We belong to lineages and webs of queer, trans and nonbinary ancestors, families, teachers and guides. Their relations, peoples, pains, pleasures, struggles and wisdoms flow through our words. So do our shared and intersectionally different lived experiences of being queer. Sonali Sangeeta Balajee is a US-based queer South Asian femme woman raised by drag queens, HIV/AIDS hospice care and social justice organizing with earth-and-spirit wisdom keepers. She is founder of Our Bodhi Spiritual and Political Organizing Project (Bodhi home) and the Spiritual-Social Medicinal Apothecary (SSoMA). Sarah Amsler is a UK-based nonbinary queer white Anglo person rooted in radical pedagogy and philosophy, spiritual-political somatic poetics, modern/(de)colonial and queer studies, and relational activism. They are a member of Bodhi and tender of the Queer Imagination and Liberation Lab (QuILL), an emerging SSoMA space. Sonali and Sarah, together with Dani d’Emilia and Kate Morales, are also the queer decolonial collective Altared State.

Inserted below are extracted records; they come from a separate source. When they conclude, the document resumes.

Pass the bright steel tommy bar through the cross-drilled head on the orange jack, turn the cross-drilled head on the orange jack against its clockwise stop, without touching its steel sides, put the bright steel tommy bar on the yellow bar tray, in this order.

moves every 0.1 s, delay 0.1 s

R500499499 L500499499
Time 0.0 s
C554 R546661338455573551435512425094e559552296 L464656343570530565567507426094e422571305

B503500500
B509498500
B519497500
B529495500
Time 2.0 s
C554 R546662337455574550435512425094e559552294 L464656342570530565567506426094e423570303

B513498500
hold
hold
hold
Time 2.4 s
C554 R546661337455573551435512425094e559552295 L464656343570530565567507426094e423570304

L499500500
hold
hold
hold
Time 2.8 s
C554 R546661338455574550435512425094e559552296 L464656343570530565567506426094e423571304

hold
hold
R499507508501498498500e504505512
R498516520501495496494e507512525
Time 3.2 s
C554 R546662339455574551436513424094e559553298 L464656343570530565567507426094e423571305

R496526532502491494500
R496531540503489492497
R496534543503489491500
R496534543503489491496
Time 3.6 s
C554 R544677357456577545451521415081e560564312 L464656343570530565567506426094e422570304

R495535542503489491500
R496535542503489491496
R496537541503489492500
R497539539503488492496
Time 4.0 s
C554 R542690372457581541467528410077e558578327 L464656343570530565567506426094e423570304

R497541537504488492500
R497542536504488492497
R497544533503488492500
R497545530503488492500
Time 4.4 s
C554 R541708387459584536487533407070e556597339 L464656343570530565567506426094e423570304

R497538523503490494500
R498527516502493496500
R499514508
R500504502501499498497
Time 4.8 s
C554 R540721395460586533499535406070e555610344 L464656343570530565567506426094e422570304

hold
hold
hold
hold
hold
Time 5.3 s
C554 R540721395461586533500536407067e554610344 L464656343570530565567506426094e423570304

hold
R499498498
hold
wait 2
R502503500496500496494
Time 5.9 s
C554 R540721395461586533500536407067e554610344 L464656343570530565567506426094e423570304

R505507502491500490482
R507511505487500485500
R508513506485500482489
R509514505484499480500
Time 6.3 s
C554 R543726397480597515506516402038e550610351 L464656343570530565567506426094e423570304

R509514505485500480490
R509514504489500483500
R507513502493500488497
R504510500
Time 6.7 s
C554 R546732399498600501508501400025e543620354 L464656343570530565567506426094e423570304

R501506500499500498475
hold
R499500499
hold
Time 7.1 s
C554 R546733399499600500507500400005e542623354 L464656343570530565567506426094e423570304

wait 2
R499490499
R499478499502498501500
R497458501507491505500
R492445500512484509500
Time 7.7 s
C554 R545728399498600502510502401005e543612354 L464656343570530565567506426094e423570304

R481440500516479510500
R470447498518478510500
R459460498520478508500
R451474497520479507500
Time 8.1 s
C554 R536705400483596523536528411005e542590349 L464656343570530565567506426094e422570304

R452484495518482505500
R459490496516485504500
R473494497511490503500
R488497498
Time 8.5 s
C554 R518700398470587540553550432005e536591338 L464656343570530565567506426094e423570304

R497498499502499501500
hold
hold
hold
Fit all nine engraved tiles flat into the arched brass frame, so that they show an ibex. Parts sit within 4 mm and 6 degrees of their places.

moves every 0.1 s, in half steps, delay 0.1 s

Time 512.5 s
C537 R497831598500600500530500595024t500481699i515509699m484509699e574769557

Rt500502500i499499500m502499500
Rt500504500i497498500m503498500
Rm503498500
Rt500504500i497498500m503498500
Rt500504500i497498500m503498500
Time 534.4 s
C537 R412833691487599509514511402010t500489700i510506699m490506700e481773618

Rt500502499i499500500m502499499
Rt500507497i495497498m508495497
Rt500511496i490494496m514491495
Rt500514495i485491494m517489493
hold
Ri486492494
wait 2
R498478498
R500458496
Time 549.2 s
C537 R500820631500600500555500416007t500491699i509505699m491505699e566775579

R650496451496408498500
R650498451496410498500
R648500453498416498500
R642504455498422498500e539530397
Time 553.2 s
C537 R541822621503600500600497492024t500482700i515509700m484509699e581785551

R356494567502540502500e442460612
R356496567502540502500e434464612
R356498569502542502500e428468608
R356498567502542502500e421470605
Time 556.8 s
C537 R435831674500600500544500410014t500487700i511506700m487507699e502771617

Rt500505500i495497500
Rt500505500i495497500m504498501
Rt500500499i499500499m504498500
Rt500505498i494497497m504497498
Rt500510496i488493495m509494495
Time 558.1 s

A big part of our commitment to honoring expansive queerness is deepening our understanding of and accountability to the political history of the English term and category ‘queer,’ including its colonizing violence. White US-centric queerness is not intersectional or decolonial. Anthropocentric, heteronormative, mononormative, racist, ableist and extractive capitalist logics permeate queer bodies and communities. Claiming queerness creates hierarchies and excludes when it is reduced to gender, sexual or relational identity within white supremacist modern/colonial capitalist frames that reward identification, hierarchy, competition, productivism and binary in/out belonging. Other histories and modalities of cuir move in Latin America and through quare Black traditions and studies, rooted in different cosmologies, histories of struggle and tensions with white North American and European queer theories, identities and politics. We turn queerly towards these differences and the violence caused by separation within queerness itself, acknowledging our positionally different implications in harm and responsibilities to show up and learn.